Десяткин успокоился и, сидя на табурете, принялся болтать ногами.
– А, скажите, доктор, – спросил он осторожно, – может, я действительно перегрелся? Ведь почти двое суток на ногах… Возможны ли в подобной ситуации какие-нибудь отклонения?
– Возможны, – кивнул доктор. – А вот и сестра… Лидия Николаевна, измеряйте, пожалуйста, больному температуру и давление.
– Я не больной! – вскричал Десяткин.
– Конечно, не больной, – успокоил его врач. – А это, – он кивнул на сестру, – просто формальность.
– Температура нормальная, – пять минут спустя сообщила сестра. – Давление – немного повышено.
– Переволновались, – сочувственно проговорил врач. – Пожалуйста, выпейте. – Он протянул Валере две таблетки розоватого цвета.
Десяткин машинально отправил таблетки в рот и запил их водой из услужливо подсунутого санитаром стакана.
– Вот и отлично, – удовлетворенно произнес Иван Софронович, и его жабье лицо скривилось в усмешке. – Теперь – небольшой отдых, и все будет в порядке. – С этими словами коварный врач покинул беленькую комнату.
– Пойдем, братан, – бесцеремонно обратился к пациенту санитар.
– Куда? – не понял Десяткин.
– В отделение. Да ты не унывай. Переночуешь – и вперед.
– Как переночуешь? – не понял Десяткин. – А домой?
– Домой?.. Завтра с утра придет доктор, посмотрит тебя, а там видно будет.
– Ах так?! – закричал антиквар.
– Ты полегче, – беззлобно проговорил санитар, – не надо тут пургу мести. Обломаем. Не таких обламывали… Давай, кореш, без базара. Иди спокойно, переодевайся, нечего зря понты разводить. Ты ведь вроде парень не дурак. Потом все можно решить, но не сразу. Так что давай без глупостев.

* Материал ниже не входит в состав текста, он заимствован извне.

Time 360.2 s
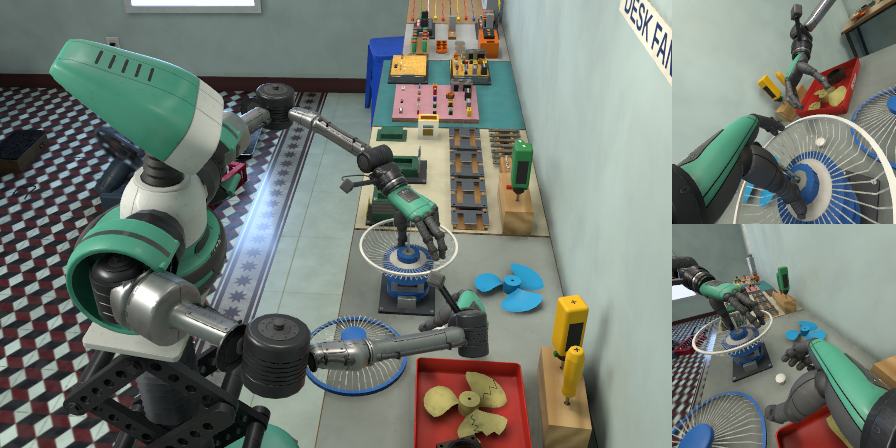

Валера внял разумным доводам санитара и поплелся переодеваться. Минут через двадцать его умыли, переодели и даже подстригли ногти на руках и ногах. Сервис, что и говорить, был на высоте. Запахнув на груди застиранную пижаму, Валера, сопровождаемый бдительным санитаром, направился в отделение.
Щелкнул замок, лязгнула дверь, и Десяткин очутился в покоях, о каких до сих пор и не помышлял.

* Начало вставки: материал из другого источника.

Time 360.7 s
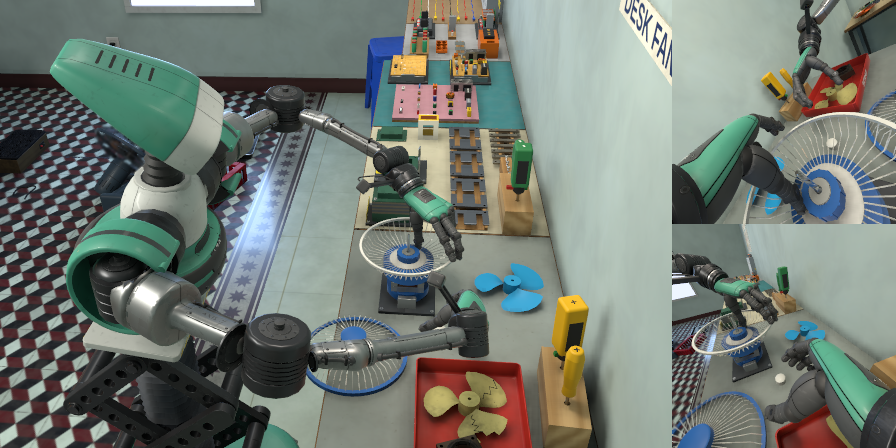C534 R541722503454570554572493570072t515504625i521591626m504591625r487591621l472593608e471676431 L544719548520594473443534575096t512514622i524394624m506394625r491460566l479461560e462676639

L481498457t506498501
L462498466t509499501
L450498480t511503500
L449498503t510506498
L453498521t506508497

Хотя на улице стоял июль и царила несусветная жара, здесь было сумрачно и прохладно. В нос антиквару шибанул запах прогорклой пищи и несвежего белья. Его бесцеремонно взял за лацкан пижамы молодой человек, казалось, родной брат санитара из приемного покоя, и молча потащил за собой. Десяткин решил не сопротивляться.
– Вот твое место, – буркнул парень и толкнул беднягу на металлическую койку.
Железки кровати жалобно звякнули, и Валера, рухнув на вонючее одеяло мышиного цвета, принял позу зародыша в материнской утробе. Беспросветный мрак обступил его. Однако вскоре из этого мрака начали выползать тени…
(Представления о доме скорби у Десяткина были самые смутные. Правда, много лет назад один его приятель трудился в должности санитара в этом богоугодном заведении. И как-то раз, после бутылочки «агдама», он рассказал Валере много занимательного о своей работе. Наш герой от души смеялся, слушая рассказы приятеля. И с тех пор дурдом представлялся Валере неким филиалом цирка.)
…Из полумрака неожиданно вынырнула фигура неопределенных очертаний, и глуховатый баритон изрек:
– Ты кто?
– Человек, – не растерялся Валера.
– Уверен?
Валера задумался: «А действительно…»
– Человека привезли! – неожиданно заорала фигура. – Человека!!!
Кровать антиквара обступили пациенты.
– А скажи, человек, – продолжала расспрашивать фигура, – как там, на воле?